Thank you to everyone for your love and support. It means so very much to me and our family and I know what it would mean alot to Donnie as well.
Donnie fought a long and courageous battle against this cancer and I can honestly say he never complained. He showed so many of us what true courage was. He lived every day of the last 18 months like he didn't have cancer. He didn't want people to treat him any differently and they didn't. He had cancer but it didn't have him. During his fight he became our hero and last night he became our angel. He knew it was time and he was ready to go and he was surrounded by the people who loved him the most. He is at peace now and though I miss him so very much right now and I will forever, I am glad that he isn't suffering anymore.
The last week was hard on him but he was a true fighter.I can't imagine my world without Donnie. He is truly my soulmate and I am so lost that I don't know what to do. I am broken . I never knew that I could feel such physical pain from losing someone.
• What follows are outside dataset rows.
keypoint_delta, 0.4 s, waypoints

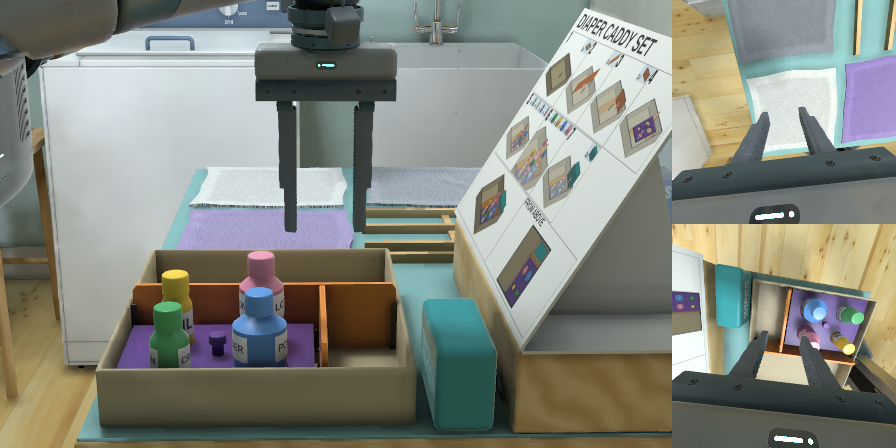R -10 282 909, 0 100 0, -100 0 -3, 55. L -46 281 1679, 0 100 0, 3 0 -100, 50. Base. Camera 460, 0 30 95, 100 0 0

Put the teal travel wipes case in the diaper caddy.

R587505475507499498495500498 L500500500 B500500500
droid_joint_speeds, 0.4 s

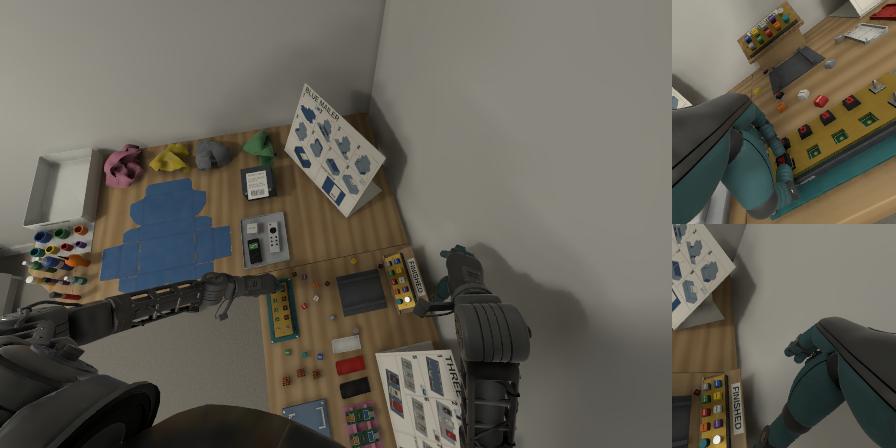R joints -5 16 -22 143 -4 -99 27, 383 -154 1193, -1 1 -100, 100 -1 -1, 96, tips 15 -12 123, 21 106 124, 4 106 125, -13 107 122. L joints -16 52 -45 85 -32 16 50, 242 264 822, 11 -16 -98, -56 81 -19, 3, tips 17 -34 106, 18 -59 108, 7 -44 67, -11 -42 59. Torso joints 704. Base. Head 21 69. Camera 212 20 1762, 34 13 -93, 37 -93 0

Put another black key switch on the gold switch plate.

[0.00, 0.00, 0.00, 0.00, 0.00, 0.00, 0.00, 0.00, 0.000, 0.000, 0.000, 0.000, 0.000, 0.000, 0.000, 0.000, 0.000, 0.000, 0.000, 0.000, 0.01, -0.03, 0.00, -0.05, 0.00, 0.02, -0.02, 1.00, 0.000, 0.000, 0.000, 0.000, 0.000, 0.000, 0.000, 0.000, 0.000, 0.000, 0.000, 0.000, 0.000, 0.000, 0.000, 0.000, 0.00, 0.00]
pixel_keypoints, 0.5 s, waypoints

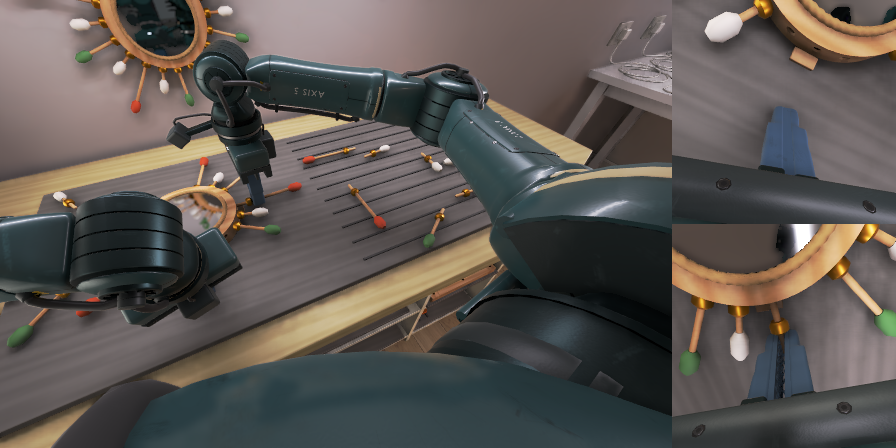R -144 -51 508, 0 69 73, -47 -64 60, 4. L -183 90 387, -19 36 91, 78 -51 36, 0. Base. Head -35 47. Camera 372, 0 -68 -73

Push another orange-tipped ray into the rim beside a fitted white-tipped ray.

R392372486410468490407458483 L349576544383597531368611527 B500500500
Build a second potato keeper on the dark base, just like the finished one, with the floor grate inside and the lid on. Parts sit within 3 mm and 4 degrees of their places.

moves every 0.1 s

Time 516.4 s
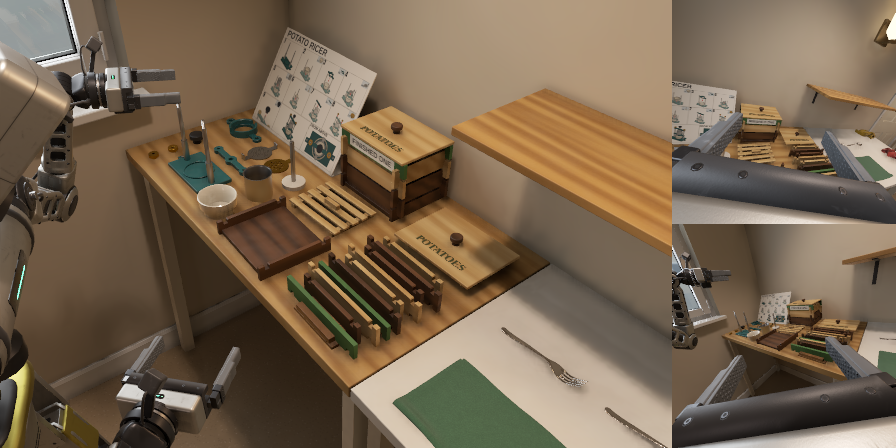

I feel that my heart was ripped from my chest and thought I would never be able to breathe again.. I don't know how I will ever get thru this. I keep asking Donnie to help me and give me strength as he always did. I am sure that he will help me find it.
With that being said, I consider myself very fortunate to have been loved by Donnie. Before him, I never knew that I was worthy of such love. I am so proud to be his wife. He is the most amazing man I have ever known and this world just won't be the same without him in it. Donnie never met a stranger and I can honestly say I have never known of one person who didn't like Donnie. He was just that kind of man that drew you into him with his charm. He is the best thing that ever happened to me and I was blessed to have him. I am thankful that we were able to say our goodbyes. Donnie was able to tell the kids everything he needed them to know. He and I shared all the things that we needed to said all the things that we wanted to say and I know that there are no words left unspoken between us. I will cherish that for the rest of my life.
One of the last things that he told me when he was coherent was how much he loved me "always and forever' and he wanted to make sure I never forgot that. He told me he would wait for me on the other side of the path.
Rest in Peace my love and wait for me on the other side of that path where we will share our always and forever.